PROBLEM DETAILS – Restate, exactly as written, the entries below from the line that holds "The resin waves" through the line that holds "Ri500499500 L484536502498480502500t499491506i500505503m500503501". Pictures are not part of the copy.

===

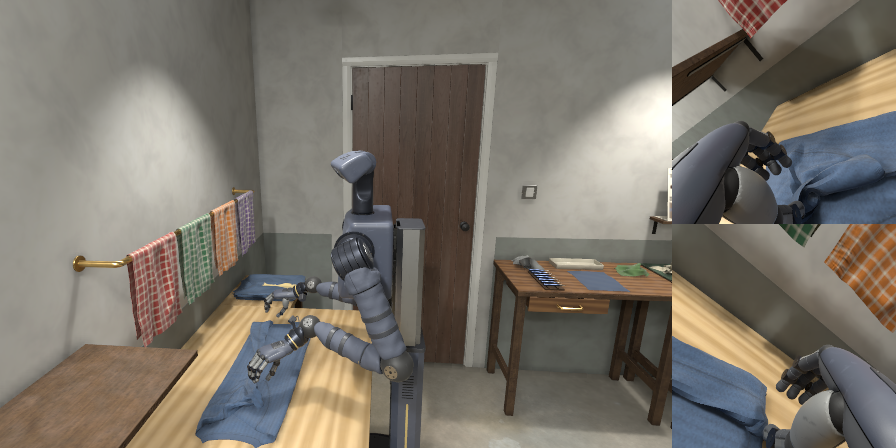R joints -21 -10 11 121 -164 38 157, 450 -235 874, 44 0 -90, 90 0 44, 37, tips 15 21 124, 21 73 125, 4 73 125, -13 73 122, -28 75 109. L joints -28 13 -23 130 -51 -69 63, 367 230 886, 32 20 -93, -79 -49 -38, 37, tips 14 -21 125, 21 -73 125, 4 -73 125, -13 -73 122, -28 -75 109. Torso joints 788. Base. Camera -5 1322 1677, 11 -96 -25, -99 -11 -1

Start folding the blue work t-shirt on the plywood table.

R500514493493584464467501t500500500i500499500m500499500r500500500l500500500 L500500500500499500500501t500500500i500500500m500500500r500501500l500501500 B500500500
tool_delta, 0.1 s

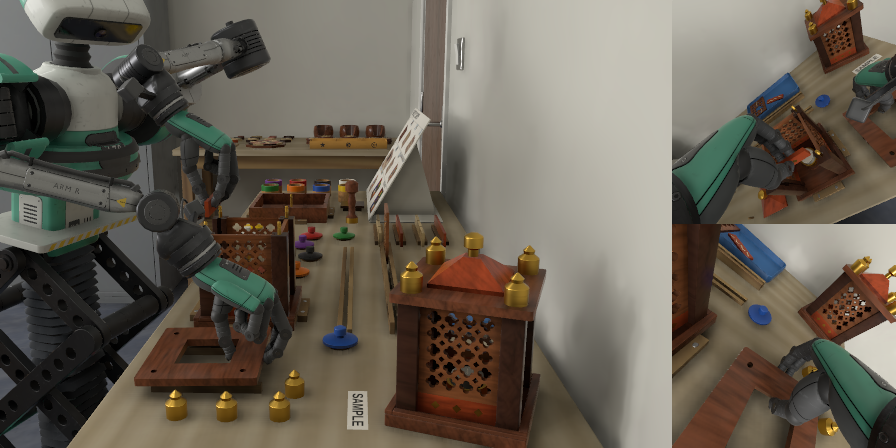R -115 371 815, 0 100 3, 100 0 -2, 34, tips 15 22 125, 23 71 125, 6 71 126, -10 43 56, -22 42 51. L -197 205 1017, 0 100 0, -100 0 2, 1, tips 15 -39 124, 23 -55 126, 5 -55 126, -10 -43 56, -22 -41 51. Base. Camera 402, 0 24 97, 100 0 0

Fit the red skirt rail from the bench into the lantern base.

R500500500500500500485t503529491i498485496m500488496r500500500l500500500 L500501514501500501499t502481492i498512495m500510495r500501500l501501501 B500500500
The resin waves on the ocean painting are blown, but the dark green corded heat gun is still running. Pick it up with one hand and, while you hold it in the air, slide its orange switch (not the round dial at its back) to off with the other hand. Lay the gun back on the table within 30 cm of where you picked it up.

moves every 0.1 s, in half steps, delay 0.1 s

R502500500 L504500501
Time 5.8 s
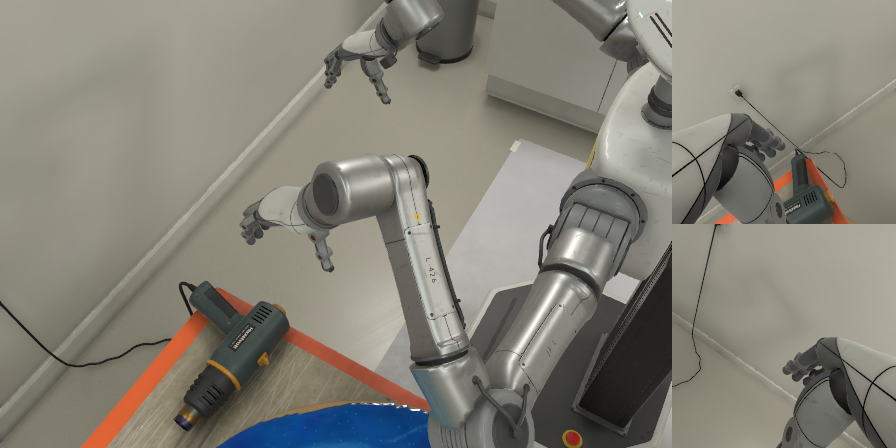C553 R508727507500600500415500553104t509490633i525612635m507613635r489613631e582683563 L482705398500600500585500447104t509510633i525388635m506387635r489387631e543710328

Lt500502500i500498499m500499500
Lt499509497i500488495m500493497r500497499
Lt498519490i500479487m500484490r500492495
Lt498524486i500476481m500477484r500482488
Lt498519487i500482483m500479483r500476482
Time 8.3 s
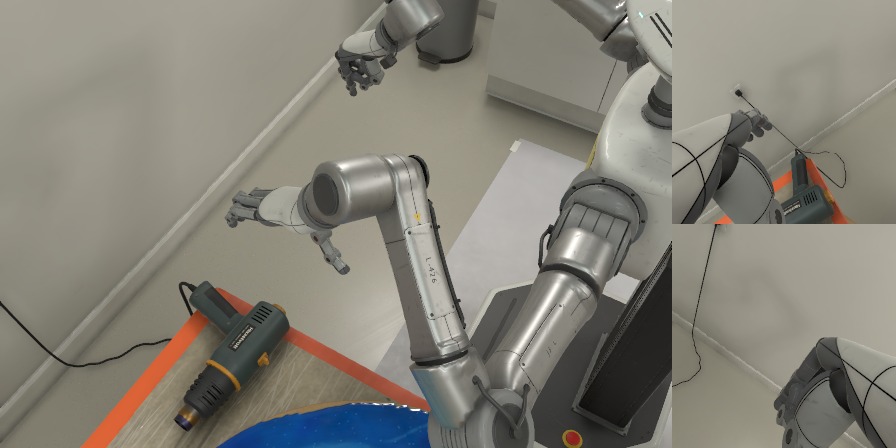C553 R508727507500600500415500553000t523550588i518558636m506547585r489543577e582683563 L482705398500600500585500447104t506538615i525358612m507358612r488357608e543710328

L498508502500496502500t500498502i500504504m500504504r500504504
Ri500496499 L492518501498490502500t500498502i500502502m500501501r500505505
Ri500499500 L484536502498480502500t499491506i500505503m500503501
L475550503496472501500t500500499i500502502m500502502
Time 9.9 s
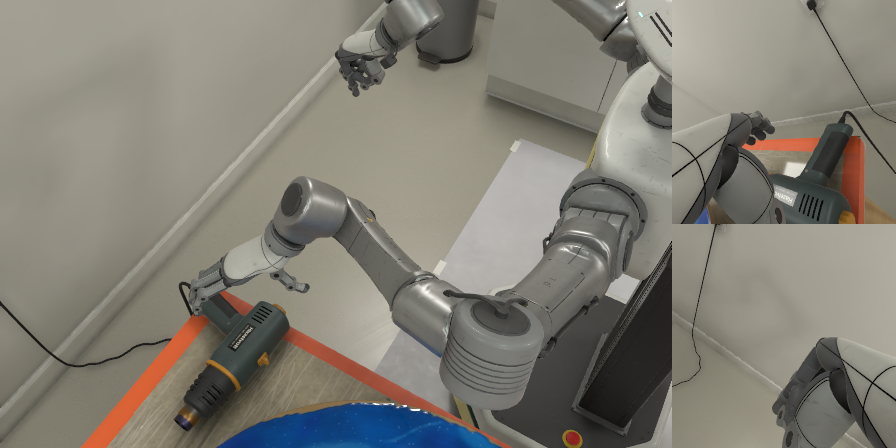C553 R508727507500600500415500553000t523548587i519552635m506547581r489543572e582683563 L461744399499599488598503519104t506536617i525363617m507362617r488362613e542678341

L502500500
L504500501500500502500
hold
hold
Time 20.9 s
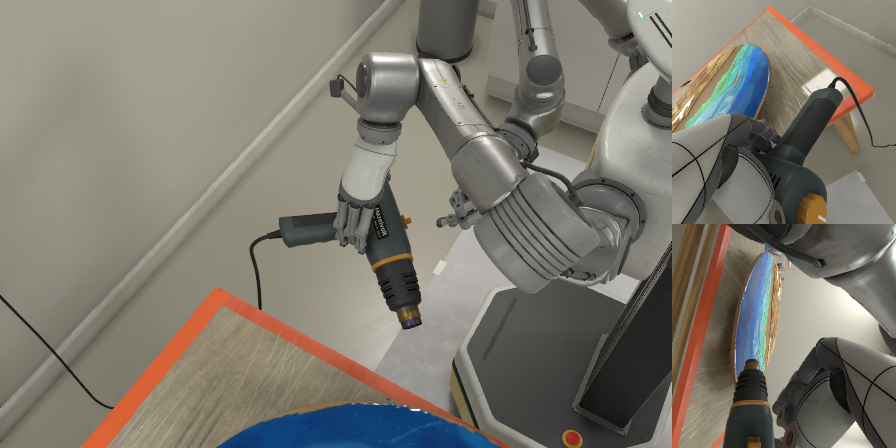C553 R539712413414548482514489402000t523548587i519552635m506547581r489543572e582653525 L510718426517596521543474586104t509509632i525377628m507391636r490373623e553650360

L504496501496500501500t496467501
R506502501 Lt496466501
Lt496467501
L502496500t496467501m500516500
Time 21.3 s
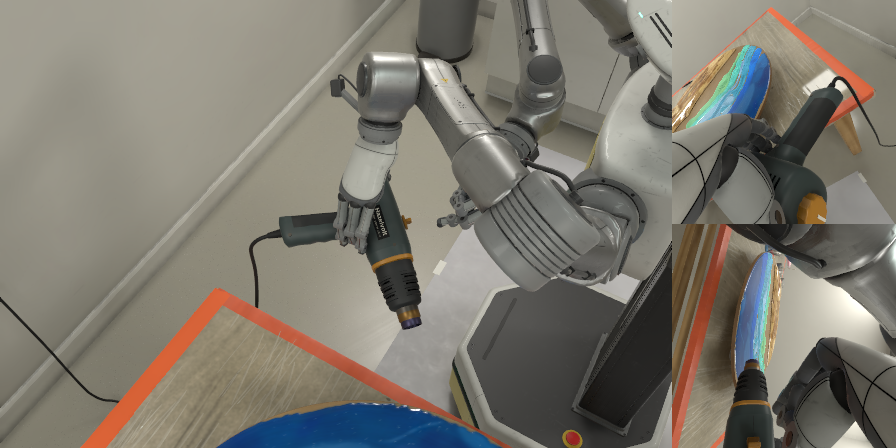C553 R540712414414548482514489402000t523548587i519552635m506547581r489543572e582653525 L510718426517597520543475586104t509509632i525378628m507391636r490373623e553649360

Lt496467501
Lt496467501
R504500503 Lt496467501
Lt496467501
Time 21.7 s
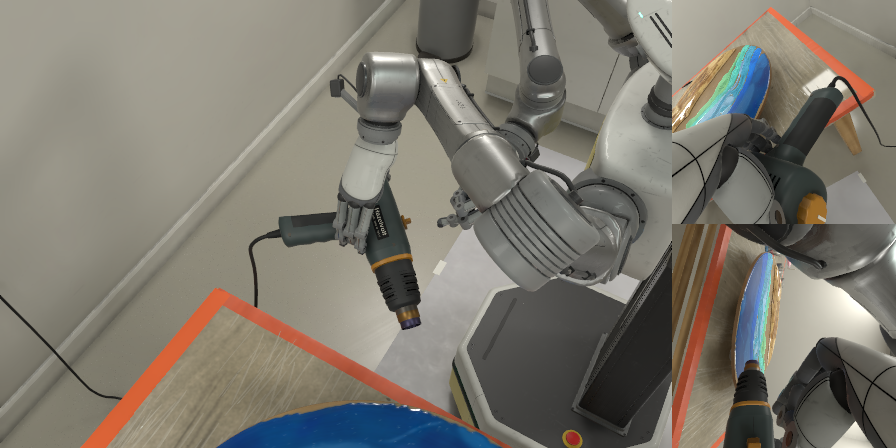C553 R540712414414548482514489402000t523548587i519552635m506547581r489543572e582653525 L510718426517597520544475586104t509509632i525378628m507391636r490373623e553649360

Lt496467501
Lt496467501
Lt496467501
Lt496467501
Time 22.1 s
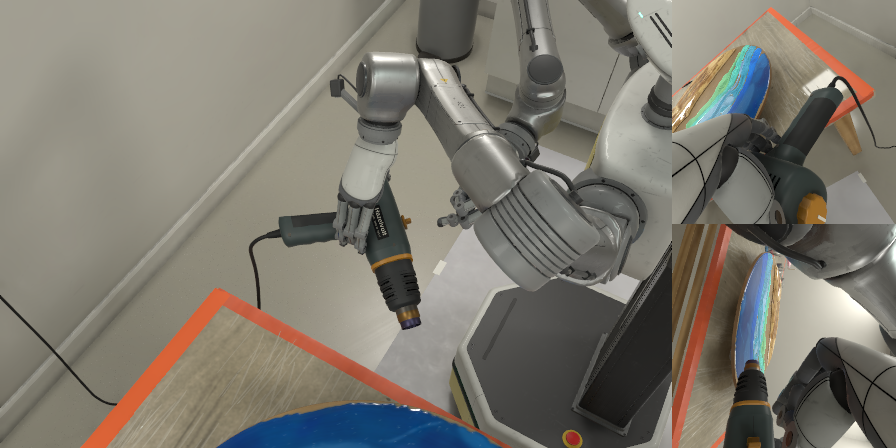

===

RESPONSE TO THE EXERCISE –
The resin waves on the ocean painting are blown, but the dark green corded heat gun is still running. Pick it up with one hand and, while you hold it in the air, slide its orange switch (not the round dial at its back) to off with the other hand. Lay the gun back on the table within 30 cm of where you picked it up.

moves every 0.1 s, in half steps, delay 0.1 s

R502500500 L504500501
Time 5.8 s
C553 R508727507500600500415500553104t509490633i525612635m507613635r489613631e582683563 L482705398500600500585500447104t509510633i525388635m506387635r489387631e543710328

Lt500502500i500498499m500499500
Lt499509497i500488495m500493497r500497499
Lt498519490i500479487m500484490r500492495
Lt498524486i500476481m500477484r500482488
Lt498519487i500482483m500479483r500476482
Time 8.3 s
C553 R508727507500600500415500553000t523550588i518558636m506547585r489543577e582683563 L482705398500600500585500447104t506538615i525358612m507358612r488357608e543710328

L498508502500496502500t500498502i500504504m500504504r500504504
Ri500496499 L492518501498490502500t500498502i500502502m500501501r500505505
Ri500499500 L484536502498480502500t499491506i500505503m500503501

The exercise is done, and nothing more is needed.